- Abdolabad Location within Iran
- Coordinates: 37°03′39″N 46°14′05″E﻿ / ﻿37.06083°N 46.23472°E
- Country: Iran
- Province: East Azerbaijan
- County: Leylan
- District: Central
- Rural District: Leylan-e Gharbi

Population (2016)
- • Total: 158
- Time zone: UTC+3:30 (IRST)

= Abdolabad, East Azerbaijan =

Village in East Azerbaijan province, Iran

Abdolabad (عبدل‌آباد) (Note: Also romanized as ‘Abdolābād) is a village in Leylan-e Gharbi Rural District of the Central District (Note: Formerly Leylan District of Malekan County) in Leylan County, East Azerbaijan province, Iran.

==Demographics==
===Population===
At the time of the 2006 National Census, the village's population was 202 in 46 households, when it was in Leylan-e Jonubi Rural District (Note: Formerly Leylan Rural District) of Leylan District (Note: Renamed the Central District of Leylan County) in Malekan County.

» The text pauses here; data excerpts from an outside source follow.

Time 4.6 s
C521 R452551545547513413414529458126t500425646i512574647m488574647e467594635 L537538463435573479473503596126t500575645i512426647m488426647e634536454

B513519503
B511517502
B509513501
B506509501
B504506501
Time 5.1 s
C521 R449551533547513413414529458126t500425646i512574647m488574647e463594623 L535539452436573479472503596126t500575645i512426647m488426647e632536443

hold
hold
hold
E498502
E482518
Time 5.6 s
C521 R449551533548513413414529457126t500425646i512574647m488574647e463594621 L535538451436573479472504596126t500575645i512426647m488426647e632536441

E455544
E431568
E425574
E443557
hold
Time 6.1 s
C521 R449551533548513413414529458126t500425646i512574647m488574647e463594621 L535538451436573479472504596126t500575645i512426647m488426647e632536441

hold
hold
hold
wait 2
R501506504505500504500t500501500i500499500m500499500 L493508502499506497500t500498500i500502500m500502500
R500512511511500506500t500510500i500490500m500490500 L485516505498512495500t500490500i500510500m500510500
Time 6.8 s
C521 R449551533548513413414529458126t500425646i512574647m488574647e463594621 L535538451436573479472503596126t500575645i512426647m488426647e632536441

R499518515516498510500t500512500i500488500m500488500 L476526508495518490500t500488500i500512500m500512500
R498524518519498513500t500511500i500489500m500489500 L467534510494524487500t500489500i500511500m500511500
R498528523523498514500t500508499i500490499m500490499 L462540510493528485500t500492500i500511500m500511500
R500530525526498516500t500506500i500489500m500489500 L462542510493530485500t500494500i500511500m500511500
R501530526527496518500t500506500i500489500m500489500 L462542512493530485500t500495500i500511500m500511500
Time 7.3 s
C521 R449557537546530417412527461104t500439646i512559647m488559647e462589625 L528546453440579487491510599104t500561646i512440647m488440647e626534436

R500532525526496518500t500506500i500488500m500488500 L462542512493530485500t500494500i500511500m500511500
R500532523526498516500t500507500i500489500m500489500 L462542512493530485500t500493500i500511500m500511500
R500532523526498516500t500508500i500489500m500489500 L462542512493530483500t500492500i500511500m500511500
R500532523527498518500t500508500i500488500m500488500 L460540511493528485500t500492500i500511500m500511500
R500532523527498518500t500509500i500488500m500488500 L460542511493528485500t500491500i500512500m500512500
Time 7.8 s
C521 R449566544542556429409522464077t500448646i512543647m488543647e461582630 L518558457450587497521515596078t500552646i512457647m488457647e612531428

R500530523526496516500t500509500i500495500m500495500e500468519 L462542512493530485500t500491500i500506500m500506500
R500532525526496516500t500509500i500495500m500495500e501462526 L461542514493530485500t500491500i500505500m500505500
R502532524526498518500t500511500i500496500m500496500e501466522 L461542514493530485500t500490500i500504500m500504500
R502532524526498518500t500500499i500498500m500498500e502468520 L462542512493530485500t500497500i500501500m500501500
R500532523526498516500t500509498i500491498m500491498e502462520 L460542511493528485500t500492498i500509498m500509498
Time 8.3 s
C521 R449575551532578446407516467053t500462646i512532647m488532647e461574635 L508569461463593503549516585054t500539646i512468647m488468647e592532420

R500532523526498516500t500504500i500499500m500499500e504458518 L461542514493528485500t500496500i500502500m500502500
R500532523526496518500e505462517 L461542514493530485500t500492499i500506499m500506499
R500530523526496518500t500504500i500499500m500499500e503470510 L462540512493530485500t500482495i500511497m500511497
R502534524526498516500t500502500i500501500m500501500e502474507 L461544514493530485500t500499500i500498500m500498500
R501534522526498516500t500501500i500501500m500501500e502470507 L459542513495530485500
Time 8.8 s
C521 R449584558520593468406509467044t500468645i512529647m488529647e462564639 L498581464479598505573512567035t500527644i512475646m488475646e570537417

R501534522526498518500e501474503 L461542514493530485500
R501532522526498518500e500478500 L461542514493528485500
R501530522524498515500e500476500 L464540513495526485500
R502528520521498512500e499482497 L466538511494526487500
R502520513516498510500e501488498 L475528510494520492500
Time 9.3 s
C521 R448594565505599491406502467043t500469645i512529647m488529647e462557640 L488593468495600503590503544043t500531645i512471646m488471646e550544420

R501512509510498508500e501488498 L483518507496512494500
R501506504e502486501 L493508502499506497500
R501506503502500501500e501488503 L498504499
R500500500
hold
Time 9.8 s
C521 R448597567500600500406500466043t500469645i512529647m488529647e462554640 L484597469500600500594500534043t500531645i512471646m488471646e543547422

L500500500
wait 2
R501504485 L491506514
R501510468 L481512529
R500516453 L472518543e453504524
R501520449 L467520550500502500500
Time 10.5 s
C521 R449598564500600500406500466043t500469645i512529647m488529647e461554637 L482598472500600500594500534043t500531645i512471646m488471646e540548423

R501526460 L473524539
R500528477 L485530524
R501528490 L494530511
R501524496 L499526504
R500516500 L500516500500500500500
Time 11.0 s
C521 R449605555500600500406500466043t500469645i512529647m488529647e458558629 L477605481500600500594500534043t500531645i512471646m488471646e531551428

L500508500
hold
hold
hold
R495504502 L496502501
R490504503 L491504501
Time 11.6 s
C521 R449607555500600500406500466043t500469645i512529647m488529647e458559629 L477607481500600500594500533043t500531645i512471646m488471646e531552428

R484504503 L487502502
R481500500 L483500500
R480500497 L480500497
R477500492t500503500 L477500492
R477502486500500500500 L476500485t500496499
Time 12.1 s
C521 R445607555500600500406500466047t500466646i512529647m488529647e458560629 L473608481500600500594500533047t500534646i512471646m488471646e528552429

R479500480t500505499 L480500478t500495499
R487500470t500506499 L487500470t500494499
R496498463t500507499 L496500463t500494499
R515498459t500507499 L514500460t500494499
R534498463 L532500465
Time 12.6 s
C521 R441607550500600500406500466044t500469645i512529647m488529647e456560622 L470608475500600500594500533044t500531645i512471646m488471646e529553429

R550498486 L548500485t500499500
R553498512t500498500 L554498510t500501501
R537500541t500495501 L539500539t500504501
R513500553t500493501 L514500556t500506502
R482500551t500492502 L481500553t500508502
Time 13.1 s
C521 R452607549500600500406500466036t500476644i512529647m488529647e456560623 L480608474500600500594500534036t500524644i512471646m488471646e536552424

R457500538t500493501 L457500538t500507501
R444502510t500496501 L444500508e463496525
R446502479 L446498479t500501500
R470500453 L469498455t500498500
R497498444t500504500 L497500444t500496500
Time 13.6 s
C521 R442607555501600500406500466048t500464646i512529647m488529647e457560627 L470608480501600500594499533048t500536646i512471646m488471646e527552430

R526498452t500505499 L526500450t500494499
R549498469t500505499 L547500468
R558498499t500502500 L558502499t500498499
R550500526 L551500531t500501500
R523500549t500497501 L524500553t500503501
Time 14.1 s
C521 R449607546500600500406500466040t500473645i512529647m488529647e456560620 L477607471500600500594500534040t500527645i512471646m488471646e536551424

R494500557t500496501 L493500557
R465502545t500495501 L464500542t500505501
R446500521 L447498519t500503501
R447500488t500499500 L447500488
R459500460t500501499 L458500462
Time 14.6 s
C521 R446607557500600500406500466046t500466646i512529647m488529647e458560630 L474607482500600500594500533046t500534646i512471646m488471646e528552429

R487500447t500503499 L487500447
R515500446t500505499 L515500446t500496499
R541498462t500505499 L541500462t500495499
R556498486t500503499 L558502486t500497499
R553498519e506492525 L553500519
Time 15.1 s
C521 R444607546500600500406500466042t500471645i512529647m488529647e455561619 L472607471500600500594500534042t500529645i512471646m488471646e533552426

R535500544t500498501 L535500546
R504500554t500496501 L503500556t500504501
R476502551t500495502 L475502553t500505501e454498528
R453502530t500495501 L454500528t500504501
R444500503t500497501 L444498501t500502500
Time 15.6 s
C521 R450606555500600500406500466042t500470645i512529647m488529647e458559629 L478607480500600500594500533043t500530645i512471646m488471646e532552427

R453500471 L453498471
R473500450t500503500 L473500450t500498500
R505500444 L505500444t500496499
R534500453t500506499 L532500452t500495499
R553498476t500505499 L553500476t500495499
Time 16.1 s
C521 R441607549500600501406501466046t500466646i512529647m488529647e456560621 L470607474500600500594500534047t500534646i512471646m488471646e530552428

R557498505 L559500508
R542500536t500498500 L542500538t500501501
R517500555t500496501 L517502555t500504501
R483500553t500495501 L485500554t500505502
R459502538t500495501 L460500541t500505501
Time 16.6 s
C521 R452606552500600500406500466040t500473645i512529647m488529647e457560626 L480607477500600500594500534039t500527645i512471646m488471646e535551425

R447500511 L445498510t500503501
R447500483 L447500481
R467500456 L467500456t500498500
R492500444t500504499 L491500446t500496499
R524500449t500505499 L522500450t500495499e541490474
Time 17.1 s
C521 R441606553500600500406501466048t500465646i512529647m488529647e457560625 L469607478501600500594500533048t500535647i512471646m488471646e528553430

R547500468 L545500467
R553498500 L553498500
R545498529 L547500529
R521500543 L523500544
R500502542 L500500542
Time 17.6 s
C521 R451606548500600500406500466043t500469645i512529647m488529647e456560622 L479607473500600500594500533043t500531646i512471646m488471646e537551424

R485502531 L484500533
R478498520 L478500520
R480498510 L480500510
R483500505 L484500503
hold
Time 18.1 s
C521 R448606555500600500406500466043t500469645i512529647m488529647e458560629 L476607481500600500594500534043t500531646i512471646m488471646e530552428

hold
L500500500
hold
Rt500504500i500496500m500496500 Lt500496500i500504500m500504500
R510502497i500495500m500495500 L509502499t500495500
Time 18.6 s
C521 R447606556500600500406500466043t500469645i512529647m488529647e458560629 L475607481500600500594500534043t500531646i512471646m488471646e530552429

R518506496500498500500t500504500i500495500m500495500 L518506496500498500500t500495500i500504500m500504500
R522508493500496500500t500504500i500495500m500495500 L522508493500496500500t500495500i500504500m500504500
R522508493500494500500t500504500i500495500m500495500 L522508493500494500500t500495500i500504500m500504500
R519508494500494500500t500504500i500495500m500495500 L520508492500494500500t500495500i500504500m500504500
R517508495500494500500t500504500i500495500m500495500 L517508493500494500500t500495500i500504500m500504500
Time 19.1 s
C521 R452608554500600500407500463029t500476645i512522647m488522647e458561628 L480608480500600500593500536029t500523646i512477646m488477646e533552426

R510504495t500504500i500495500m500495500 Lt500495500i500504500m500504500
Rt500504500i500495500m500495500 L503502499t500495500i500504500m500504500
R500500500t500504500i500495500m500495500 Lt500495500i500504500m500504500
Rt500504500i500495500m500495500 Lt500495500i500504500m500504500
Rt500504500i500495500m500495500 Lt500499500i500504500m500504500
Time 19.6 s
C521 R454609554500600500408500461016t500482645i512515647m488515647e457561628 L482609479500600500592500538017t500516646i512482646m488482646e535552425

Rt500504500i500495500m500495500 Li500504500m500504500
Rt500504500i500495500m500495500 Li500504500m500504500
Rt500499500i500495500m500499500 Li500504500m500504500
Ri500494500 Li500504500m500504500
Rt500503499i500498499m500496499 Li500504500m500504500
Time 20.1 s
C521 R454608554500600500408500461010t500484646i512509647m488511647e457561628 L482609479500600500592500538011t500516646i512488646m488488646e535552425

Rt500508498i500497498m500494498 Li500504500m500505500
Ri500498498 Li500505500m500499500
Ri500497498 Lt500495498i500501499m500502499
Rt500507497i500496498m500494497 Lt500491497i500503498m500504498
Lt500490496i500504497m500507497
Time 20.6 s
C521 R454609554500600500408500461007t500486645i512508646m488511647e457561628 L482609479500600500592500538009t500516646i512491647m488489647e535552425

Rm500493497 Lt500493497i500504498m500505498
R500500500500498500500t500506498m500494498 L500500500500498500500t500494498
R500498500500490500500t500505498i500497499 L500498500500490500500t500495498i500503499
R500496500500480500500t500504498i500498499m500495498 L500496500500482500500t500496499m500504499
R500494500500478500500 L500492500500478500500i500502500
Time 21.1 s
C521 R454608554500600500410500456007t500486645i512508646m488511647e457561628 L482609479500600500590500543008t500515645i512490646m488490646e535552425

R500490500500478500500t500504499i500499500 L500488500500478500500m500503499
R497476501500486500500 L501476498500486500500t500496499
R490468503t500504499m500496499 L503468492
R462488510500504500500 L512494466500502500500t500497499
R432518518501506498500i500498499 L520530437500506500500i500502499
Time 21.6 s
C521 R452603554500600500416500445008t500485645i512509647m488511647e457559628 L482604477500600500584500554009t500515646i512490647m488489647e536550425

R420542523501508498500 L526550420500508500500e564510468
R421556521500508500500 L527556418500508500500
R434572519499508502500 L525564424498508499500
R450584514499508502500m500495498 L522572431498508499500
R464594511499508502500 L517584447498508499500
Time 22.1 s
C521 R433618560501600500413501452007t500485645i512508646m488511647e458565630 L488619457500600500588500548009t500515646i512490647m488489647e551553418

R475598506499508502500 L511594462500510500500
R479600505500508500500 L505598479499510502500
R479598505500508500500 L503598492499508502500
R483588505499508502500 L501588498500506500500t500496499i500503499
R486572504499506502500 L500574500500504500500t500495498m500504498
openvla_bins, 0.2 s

The following census in 2011 counted 140 people in 42 households. The 2016 census measured the population of the village as 158 people in 54 households.

In 2023, the district was separated from the county in the establishment of Leylan County and renamed the Central District. Abdolabad was transferred to Leylan-e Gharbi Rural District created in the same district.